A piece of arithmetic should be shaping more product roadmaps than it currently does.
If each step in a multi-step agent workflow succeeds 95% of the time, a 20-step workflow completes about 36% of the time. Every individual step looks reliable. Multiplication is just unforgiving.
| Steps in workflow | End-to-end success at 95%/step | End-to-end success at 97.5%/step |
|---|---|---|
| 5 | 77% | 88% |
| 10 | 60% | 78% |
| 20 | 36% | ~60% |
The curve is steep and it does not negotiate.
And 95% is generous. The best models on SWE-bench Pro score around 23% on coding tasks requiring multi-step reasoning. These are structured domains with well-defined success criteria. The live web, with shifting layouts and adversarial detection, is less forgiving still.
What the math forces
You can see compound error rates reshaping production most clearly in what organizations actually ship.
A UC Berkeley study surveying 306 practitioners found that 47% of production agents execute fewer than five steps before requiring human intervention. Sixty-eight percent cap at ten. In the study's detailed case analyses, 80% use predefined static workflows rather than open-ended autonomy.
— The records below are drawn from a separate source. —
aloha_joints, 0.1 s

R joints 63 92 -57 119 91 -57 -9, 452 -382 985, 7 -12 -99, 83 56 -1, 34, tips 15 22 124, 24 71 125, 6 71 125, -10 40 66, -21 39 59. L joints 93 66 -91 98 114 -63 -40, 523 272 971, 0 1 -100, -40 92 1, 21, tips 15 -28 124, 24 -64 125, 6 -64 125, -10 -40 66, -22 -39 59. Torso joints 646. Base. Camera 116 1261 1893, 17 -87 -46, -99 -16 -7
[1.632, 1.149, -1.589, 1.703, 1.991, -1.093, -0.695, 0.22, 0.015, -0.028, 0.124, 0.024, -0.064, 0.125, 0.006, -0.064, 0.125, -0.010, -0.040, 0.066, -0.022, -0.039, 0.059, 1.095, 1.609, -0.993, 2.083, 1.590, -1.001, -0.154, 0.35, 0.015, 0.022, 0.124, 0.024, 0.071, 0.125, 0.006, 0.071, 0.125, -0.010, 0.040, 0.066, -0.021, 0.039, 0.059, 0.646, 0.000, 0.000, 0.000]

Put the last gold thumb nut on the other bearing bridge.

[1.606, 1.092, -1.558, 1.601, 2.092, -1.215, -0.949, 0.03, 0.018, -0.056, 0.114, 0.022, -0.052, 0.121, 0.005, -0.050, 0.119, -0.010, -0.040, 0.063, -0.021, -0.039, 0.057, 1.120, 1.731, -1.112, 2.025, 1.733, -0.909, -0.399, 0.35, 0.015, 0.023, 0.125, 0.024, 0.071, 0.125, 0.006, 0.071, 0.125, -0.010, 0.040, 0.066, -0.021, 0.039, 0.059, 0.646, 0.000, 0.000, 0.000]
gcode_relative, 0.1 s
The researchers describe this as deliberate engineering. Organizations are building to the math.
Call it workflow compression: the distance between what teams design on a whiteboard and what they deploy. Ambitious multi-step architectures get shortened, checkpointed, and bounded until end-to-end success rates clear a usable threshold. Anthropic's own guidance on building agents makes the point directly:
"Optimizing single LLM calls with retrieval and in-context examples is usually enough."
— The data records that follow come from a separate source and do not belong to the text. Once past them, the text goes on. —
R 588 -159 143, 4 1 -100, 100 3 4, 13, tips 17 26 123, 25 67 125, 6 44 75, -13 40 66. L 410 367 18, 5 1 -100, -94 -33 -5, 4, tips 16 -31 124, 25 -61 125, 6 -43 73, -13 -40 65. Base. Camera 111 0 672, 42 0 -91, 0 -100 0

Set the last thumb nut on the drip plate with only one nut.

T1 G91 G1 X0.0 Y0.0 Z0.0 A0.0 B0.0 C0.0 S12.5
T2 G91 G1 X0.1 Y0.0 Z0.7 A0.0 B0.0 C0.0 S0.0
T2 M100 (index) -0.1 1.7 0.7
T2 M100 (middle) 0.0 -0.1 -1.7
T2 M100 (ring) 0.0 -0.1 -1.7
The vendor building frontier models is telling you to use fewer steps.
What each nine costs
The path from demo to production has been described as a "march of nines": getting from 90% to 99% to 99.9% reliability, where each additional nine requires roughly the same effort as the last.
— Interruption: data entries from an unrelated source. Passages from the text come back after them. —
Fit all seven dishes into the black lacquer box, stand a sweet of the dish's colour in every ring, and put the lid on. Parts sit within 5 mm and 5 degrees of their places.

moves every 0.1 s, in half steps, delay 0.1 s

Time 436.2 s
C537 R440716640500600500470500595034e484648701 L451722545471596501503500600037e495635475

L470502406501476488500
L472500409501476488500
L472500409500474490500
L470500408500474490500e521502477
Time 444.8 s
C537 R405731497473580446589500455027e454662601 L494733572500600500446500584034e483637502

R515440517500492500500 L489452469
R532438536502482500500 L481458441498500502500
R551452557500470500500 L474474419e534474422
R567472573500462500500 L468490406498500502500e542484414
One widely cited estimate puts it starkly: reaching 80% reliability takes 20% of the effort, but production demands 99% or better, and that last stretch can take 100x more work.
This creates a specific economic bind for longer workflows. The human checkpoints that make ten-step chains viable were supposed to be temporary scaffolding. Improving step reliability from 95% to 99% requires systems work, a different kind of engineering than improving from 80% to 95%. Better prompts won't close that gap. While that systems work proceeds, the checkpoints persist.
The Berkeley study found 74% of production agents depend primarily on human evaluation. Think about what that means for the business case. The automation was justified by replacing task labor. Yet every chain longer than five steps still needs a human reviewing intermediate outputs, approving handoffs, catching confident-but-wrong results. The labor has migrated. Someone still exercises judgment, only now about system behavior on top of domain knowledge. That kind of oversight tends to cost more. And the oversight required to make longer chains viable starts consuming the savings that justified automating them. The business case hollows out gradually, not in a single visible collapse.
Single-step benchmarks, multi-step terrain
The industry measures progress in single-step capability. Benchmark scores improve. Reasoning gets sharper. Context windows expand.
All genuine advances. The multiplication problem remains untouched by any of them. Halving the failure rate at each step, from 95% to 97.5%, takes a 20-step workflow from 36% end-to-end success to about 60%. Better, genuinely. Still nowhere near production-viable. Still nothing you'd build a business process around.
How many decision points a workflow requires ends up mattering more than how smart the agent is at any given one of them.
Organizations deploying agents into production already understand this. They build short, checkpointed, tightly scoped workflows. The industry's investment thesis, its benchmarks, its product roadmaps, still largely optimizes for single-step performance and deploys into multi-step terrain. The math doesn't care about the roadmap. It's already determining which workflows survive contact with production and which quietly get shortened until they do.
Things to follow up on...
- Amazon's evaluation rethink: Amazon's engineering blog describes how building thousands of internal agents since 2025 forced a fundamental shift in evaluation methodologies away from model performance toward whole-system success rates.
- LangChain's production survey: The State of Agent Engineering survey of 1,340 practitioners found that quality, not capability, is the top production barrier at 32%, with 94% of production agents already having observability in place.
- Graph-based execution replacing chains: One infrastructure analysis argues that graph-based execution has definitively replaced linear chains in production, partly as an architectural response to compound error rates in sequential workflows.
- Gartner's cancellation forecast: Over 40% of agentic AI projects are expected to be canceled or fail to reach production by 2027, a figure corroborated by S&P Global data showing organizations scrap 46% of AI proof-of-concepts before deployment.